Книги

Инфернальный феминизм

22
18
20
22
24
26
28
30

Невеста Дьявола не может быть ребенком; ей должно быть не меньше тридцати лет, ей подобает скорбно-прекрасный лик Медеи, глубоко посаженные глаза, трагические и лихорадочно сверкающие, и вольно ниспадающие волны змей — я говорю о потоке черных неукротимых волос. Быть может, голову ее украшает венок из вербены, могильный плющ и фиалки смерти[989].

Главная часть ритуала (известная нам, как уверяет Мишле, благодаря позднейшему подражанию в ходе суда над Ля-Вуазен и ее «сатанистским» кружком в XVII веке), наступала будто бы в тот момент, когда сама жрица преображалась в алтарь: «Своим распростертым телом, своей униженной позой, обширным шелком своих черных волос, рассыпанных в пыли, она… предлагала себя. И на ее чреслах демон отправлял службу, читал Верую и приносил жертву»[990]. Как мы видим, повествование Мишле мечется между рационалистическими объяснениями (присутствие Сатаны обозначено просто деревянным идолом) и фантастическими мотивами (какой-то демон отправляет мессу). Чтобы изобразить ведьму бунтовщицей против феодального, религиозного и в некотором смысле патриархального гнета, пригождаются оба способа.

Но насколько «феминистична» в действительности эта книга? Пусть Мишле толковал об «искуплении Евы» и о самой женщине как о Божестве, ведьма все-таки не олицетворяет никакого особого разрыва с патриархальным порядком. Потому что сам Мишле, пусть он и давал высокую оценку женщине в своих поздних работах, в конечном счете все-таки остался при мнении, что ей следует сидеть дома и реформировать страну оттуда — просто являя собой образцовую мать, кухарку и няньку. Вывод, к которому приходит Мишле в своей «Ведьме», состоит в следующем:

Женщина, занимавшаяся в течение последних веков мужскими делами, утратила из‐за этого собственную роль — роль врачевательницы, утешительницы, Феи-целительницы. В этом и состоит ее истинное священство. И оно принадлежит ей — что бы ни говорила об этом Церковь[991].

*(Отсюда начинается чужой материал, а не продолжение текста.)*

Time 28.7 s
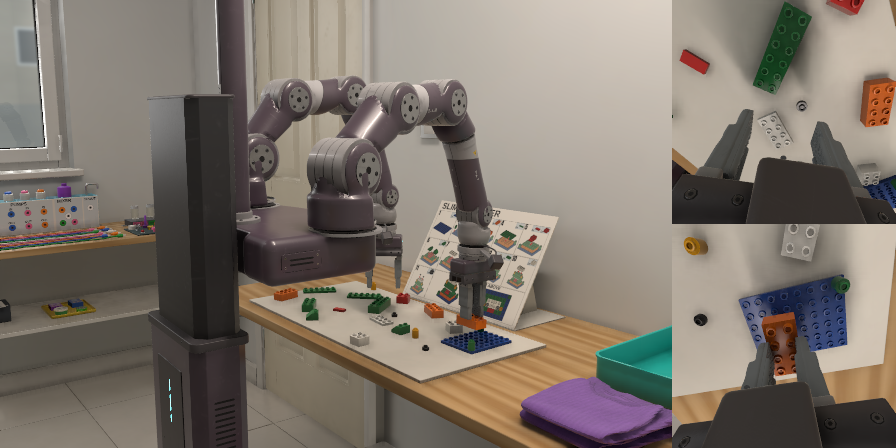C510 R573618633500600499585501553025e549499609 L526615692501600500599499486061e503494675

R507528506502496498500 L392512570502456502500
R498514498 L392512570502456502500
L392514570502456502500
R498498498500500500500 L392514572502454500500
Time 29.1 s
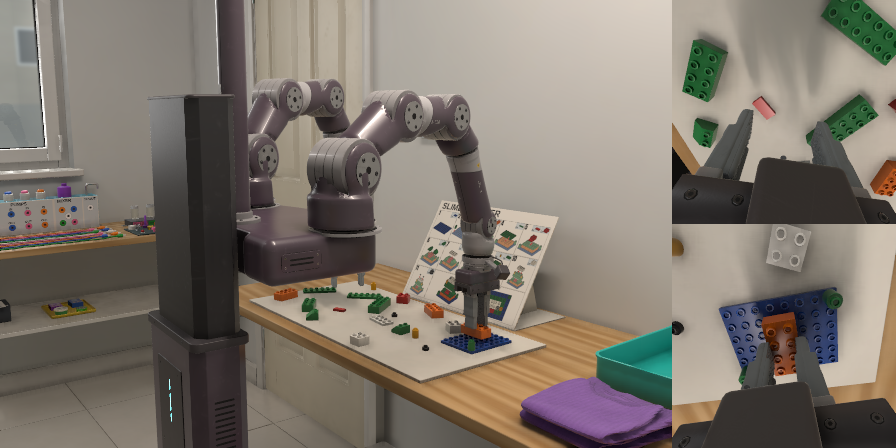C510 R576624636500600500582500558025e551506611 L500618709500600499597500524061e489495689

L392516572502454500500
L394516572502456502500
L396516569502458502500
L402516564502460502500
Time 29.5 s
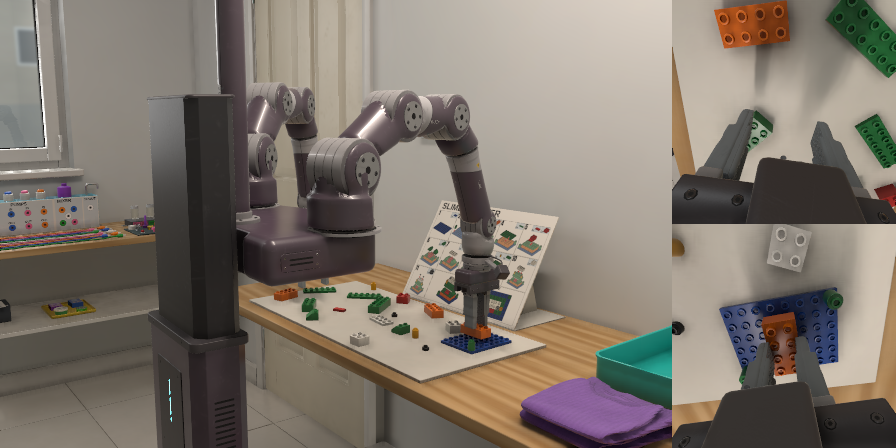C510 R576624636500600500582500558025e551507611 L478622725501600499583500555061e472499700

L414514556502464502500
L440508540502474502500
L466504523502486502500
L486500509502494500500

Это суждение едва ли пришлось бы по нраву суфражисткам XIX века, и все равно, похоже, яркая образность «Ведьмы» задела чувствительную струну в душе некоторых из них (в том числе Матильды Джослин Гейдж, о которой еще пойдет речь в данной главе). Симпатии феминисток заглушили не столь консервативные заявления Мишле — вроде только что процитированного. Возможно, одно из объяснений такой избирательной глухоты крылось в том, что «Ведьма» — довольно рыхло написанная, неупорядоченная книга, благодаря чему можно легко позаимствовать оттуда некоторые темы и мотивы, даже если другие ее идеи — да и весь строй рассуждений — кажутся непривлекательными. Как отмечает Стивен А. Киппур, есть еще и расхождение между фигурой ведьмы, какой изображает ее Мишле, и рисуемым им же идеалом современной женщины — заботливой жены. Ни одна из описываемых им ведьм даже не замужем[992]. Таким образом, ведьмы видятся чем-то отдельным от того утопического видения женственности, что предлагается вниманию читателя в конце книги; и если последнее большинству феминисток не по вкусу, они вполне могут выбрать первое. Диана Перкисс подчеркивает, что в придуманном Мишле ведьмовском культе — не то революционной религии, не то культе плодородия — он приравнивает алтарь, которым служит тело жрицы, к земле. По ее мнению, это изображает «женщину пассивной — неким лежащим предметом, ждущим возделывания со стороны мужчины», и воссоздает спорные представления о женщине как о природе, а о мужчине как о культуре[993]. Возможно, феминистки — современницы Мишле — не отнесли бы это критическое замечание к числу главных претензий к книге. Возражение Перкисс проистекает из антипатии ко всем формам эссенциализма. Подобная позиция типична для основного русла (академического) феминизма конца ХХ века, но не столь типична для различных его разновидностей предыдущего века. В те времена, когда еще не вошел в моду социальный конструктивизм, эссенциализм, конечно же, был самым распространенным явлением даже в феминистских кругах. Кроме того, в ту пору уже сам факт, что кто-то решился превозносить женщин и нападать на патриархальные черты христианства, наверняка произвел большое впечатление на некоторых феминисток. Они увидели в этом смелый и похвальный поступок, пусть даже остальные ее идеи и не пришлись им по душе.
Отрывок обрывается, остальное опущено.